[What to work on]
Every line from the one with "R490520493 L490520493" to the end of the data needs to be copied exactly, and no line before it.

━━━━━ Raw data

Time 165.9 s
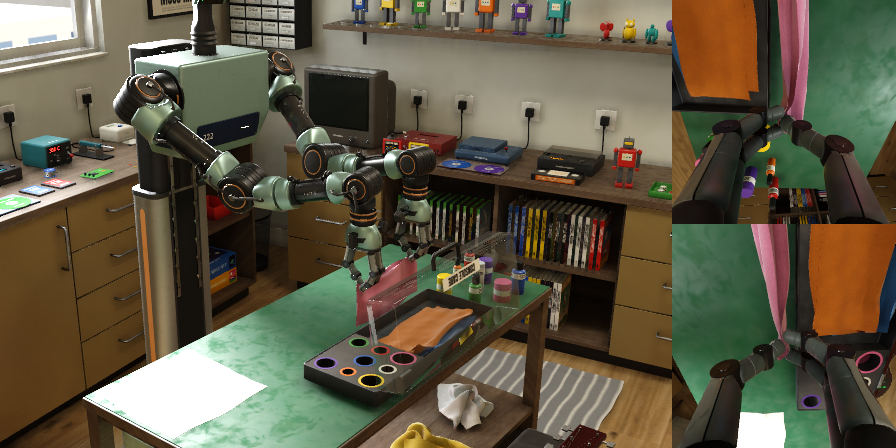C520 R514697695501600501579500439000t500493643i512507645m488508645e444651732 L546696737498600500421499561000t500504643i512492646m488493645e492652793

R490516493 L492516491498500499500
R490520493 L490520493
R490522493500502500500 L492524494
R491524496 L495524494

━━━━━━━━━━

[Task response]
R490520493 L490520493
R490522493500502500500 L492524494
R491524496 L495524494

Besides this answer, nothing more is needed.